U.S. agencies are tightening access to classified information, and the Obama administration has told agencies to limit the use of external drives for transferring data. One man, Brad Manning, an Army intelligence specialist, is allegedly responsible for downloading all the files. Manning has been in military detention since May.
Mary Manjikian, a former foreign service officer and now a professor at Regent University's Robertson School of Government, outlined the long-term consequences for diplomacy: "Every time an analyst sits down to write a piece of analysis, they have to think to themselves, 'Would I lose my job if this ends up on the front page of The Washington Post?' They'll have to censor themselves."
Manjikian imagines foreign service officers turning to phone calls to have candid conversations so there is no written record. "It's going to be a tragedy for historians," she said. "Imagine if we had no records of the Cuban missile crisis."

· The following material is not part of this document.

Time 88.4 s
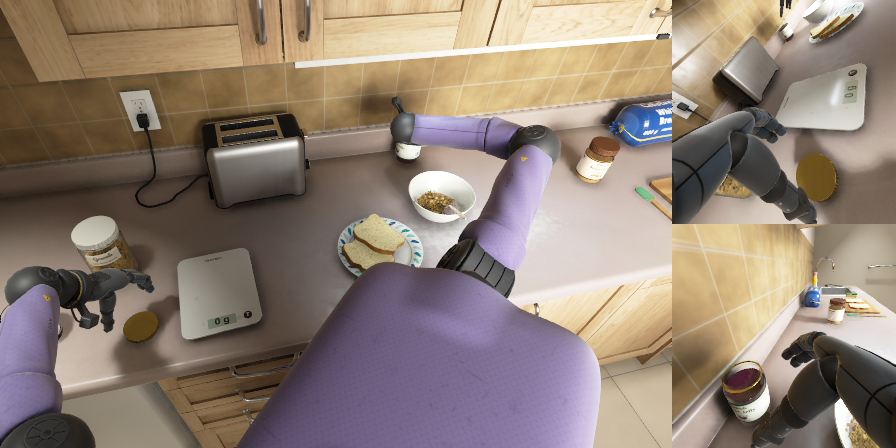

The State Department receives 5,000 to 6,000 cables a day, according to Manjikian, who used to write three or four cables a day herself. She called the leaked cables "a very, very small sample" and said Julian Assange, the head of WikiLeaks, was "irresponsible" for unveiling private conversations out of context. The U.S. government should "make an example of him," she said. Top House Republican Pete King, in line to chair the Homeland Security Committee, urged Clinton to designate WikiLeaks as a foreign terrorist organization. State Department spokesman P.J. Crowley said the agency didn't consider WikiLeaks' publication of the documents a "terrorist act," though it was a "crime."